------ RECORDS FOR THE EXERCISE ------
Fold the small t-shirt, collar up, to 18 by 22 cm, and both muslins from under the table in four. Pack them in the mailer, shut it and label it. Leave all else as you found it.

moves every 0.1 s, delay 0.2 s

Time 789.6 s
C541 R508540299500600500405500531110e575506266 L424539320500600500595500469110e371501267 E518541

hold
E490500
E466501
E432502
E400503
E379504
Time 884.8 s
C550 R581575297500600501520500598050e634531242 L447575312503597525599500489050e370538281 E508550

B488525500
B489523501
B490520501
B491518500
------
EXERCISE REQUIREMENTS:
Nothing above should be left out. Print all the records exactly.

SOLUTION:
Fold the small t-shirt, collar up, to 18 by 22 cm, and both muslins from under the table in four. Pack them in the mailer, shut it and label it. Leave all else as you found it.

moves every 0.1 s, delay 0.2 s

Time 789.6 s
C541 R508540299500600500405500531110e575506266 L424539320500600500595500469110e371501267 E518541

hold
E490500
E466501
E432502
E400503
E379504
Time 884.8 s
C550 R581575297500600501520500598050e634531242 L447575312503597525599500489050e370538281 E508550

B488525500
B489523501
B490520501
B491518500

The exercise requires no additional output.